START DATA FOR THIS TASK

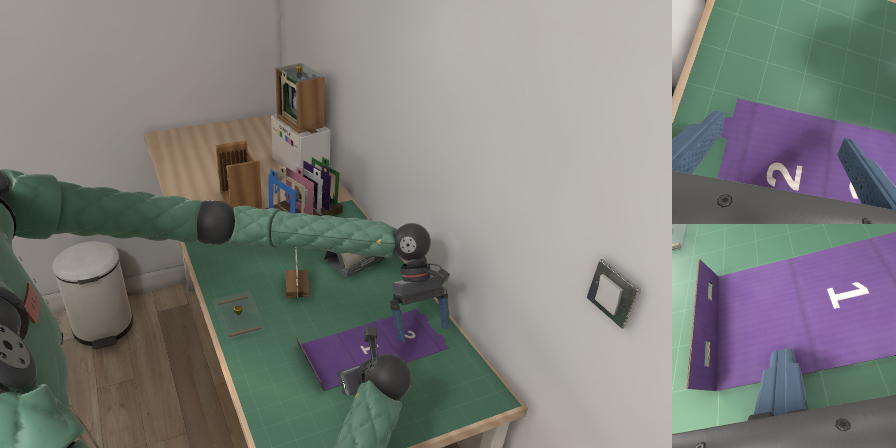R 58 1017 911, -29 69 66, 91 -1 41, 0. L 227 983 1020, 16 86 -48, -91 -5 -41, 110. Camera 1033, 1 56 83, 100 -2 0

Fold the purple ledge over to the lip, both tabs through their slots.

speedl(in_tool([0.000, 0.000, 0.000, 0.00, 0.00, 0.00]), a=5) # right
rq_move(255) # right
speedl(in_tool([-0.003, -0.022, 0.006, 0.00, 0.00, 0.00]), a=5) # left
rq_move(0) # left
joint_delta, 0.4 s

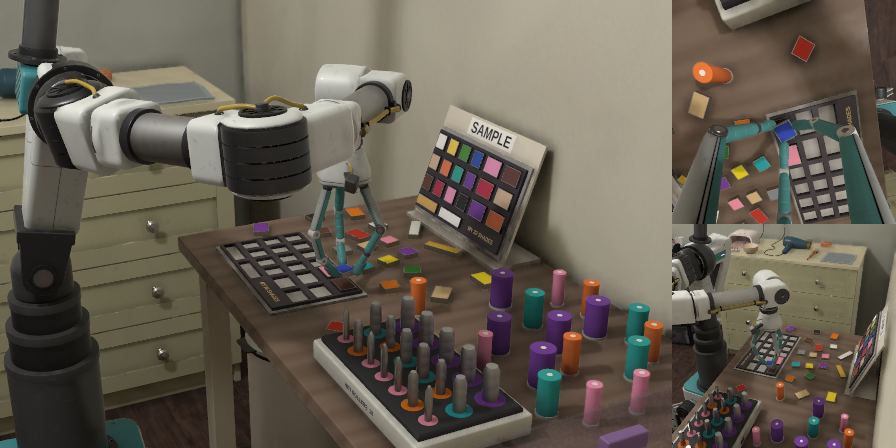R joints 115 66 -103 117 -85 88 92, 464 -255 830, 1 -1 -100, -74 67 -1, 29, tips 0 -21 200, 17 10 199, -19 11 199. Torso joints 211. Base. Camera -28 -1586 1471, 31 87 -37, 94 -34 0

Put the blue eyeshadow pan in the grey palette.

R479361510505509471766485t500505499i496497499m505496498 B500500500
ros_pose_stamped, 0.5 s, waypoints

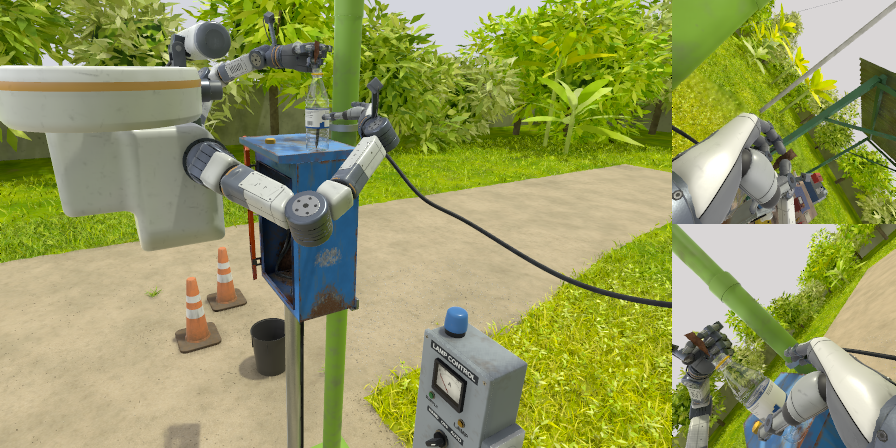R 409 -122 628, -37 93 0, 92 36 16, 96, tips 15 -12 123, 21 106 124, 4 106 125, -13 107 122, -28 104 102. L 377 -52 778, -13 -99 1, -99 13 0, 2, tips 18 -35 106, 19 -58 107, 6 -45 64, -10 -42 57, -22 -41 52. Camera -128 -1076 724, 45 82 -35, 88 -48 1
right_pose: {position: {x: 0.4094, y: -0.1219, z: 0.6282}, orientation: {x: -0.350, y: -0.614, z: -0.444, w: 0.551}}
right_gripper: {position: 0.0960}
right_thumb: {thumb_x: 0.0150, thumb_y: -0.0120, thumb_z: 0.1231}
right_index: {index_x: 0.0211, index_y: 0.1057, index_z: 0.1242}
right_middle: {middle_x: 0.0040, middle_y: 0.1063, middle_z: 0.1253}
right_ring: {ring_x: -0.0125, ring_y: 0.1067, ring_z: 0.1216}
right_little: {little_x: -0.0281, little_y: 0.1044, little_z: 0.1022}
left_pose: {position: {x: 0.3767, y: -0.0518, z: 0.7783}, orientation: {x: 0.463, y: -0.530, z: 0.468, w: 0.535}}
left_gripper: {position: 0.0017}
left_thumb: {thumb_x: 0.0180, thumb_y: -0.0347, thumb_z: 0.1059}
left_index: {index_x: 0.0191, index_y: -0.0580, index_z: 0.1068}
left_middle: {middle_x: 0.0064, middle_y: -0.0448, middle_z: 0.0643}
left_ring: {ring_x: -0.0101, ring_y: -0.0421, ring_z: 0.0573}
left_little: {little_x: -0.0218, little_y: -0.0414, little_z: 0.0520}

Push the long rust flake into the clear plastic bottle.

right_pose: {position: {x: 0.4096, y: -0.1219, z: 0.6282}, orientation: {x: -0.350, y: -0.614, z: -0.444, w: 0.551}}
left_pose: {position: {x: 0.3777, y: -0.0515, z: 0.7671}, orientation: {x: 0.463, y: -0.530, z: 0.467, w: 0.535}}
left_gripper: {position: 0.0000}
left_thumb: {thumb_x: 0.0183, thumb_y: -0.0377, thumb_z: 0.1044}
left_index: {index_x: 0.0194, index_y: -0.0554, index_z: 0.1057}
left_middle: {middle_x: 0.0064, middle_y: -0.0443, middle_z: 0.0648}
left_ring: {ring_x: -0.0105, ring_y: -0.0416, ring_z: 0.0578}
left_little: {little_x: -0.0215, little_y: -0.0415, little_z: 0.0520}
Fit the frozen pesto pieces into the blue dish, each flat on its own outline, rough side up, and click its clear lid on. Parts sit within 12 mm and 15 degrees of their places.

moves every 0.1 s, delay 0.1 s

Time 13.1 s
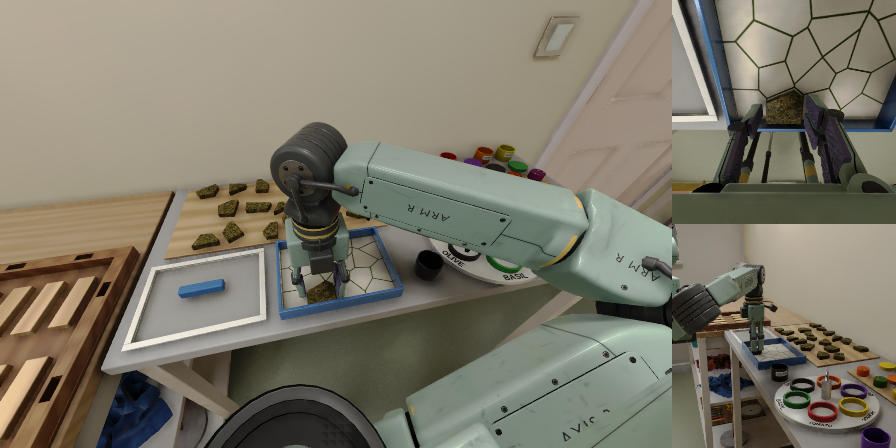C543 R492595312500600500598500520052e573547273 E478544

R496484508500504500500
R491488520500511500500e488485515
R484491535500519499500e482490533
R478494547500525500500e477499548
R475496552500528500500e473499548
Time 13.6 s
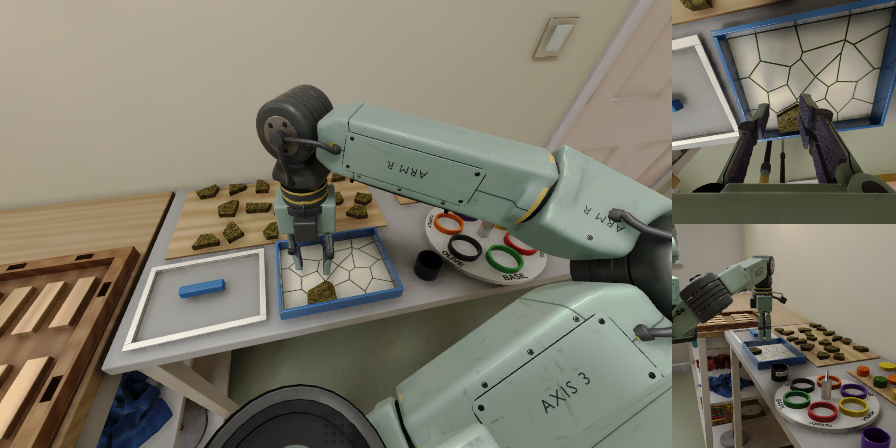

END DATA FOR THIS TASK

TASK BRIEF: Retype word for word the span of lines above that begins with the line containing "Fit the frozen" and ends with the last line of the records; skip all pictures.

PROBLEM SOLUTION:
Fit the frozen pesto pieces into the blue dish, each flat on its own outline, rough side up, and click its clear lid on. Parts sit within 12 mm and 15 degrees of their places.

moves every 0.1 s, delay 0.1 s

Time 13.1 s
C543 R492595312500600500598500520052e573547273 E478544

R496484508500504500500
R491488520500511500500e488485515
R484491535500519499500e482490533
R478494547500525500500e477499548
R475496552500528500500e473499548
Time 13.6 s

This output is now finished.